Fourth, exercise is treated rather generically. Aerobic exercise, resistance training, HIIT, moderate-intensity exercise, acute exercise and chronic training have different metabolic signatures. The review acknowledges this in places, but does not provide a sufficiently clear matrix of which exercise type affects which mechanism, in which population, and with what strength of evidence.

Fifth, the microbiome section is interesting but vulnerable to confounding. Diet, medication, obesity, baseline fitness, geography, sleep and disease status all strongly affect microbiota. The paper itself notes that some cohorts define “health” loosely and have confounding, but it still presents microbiome changes as a major mechanistic route.
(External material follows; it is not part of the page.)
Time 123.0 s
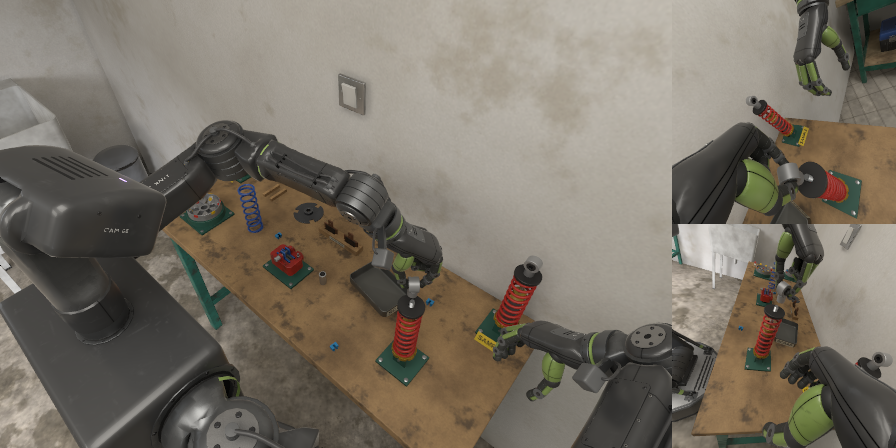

Sixth, the systems-biology claim is more aspirational than executed. The paper says it adopts a multi-omics and systems-biology framework, but it does not itself perform a formal network analysis, meta-analysis, causal graph, Mendelian randomisation, or quantitative pathway integration. It is better described as a narrative review advocating systems biology, not actually delivering a new systems-biology model.

Seventh, the clinical recommendations are fairly conventional. The conclusion recommends standard exercise prescriptions — 150–300 minutes of moderate exercise or 75–150 minutes of vigorous exercise per week, plus resistance training — which are sensible but not especially derived from the mechanistic detail.

Overall assessment

This is a useful, up-to-date narrative review that brings together many strands of exercise biology relevant to cardiovascular disease. Its strongest contribution is the argument that exercise cardioprotection should be understood as a network effect across mitochondria, metabolism, gut microbiota, inflammatory tone and circadian regulation.

Its main limitation is that it sometimes presents a plausible integrated mechanism as if it were already proven. The most important next step would be a more rigorous evidence hierarchy: human RCTs with metabolomics/microbiome readouts, mediation analysis, longitudinal cardiovascular outcomes, and clearer separation of acute versus chronic exercise effects.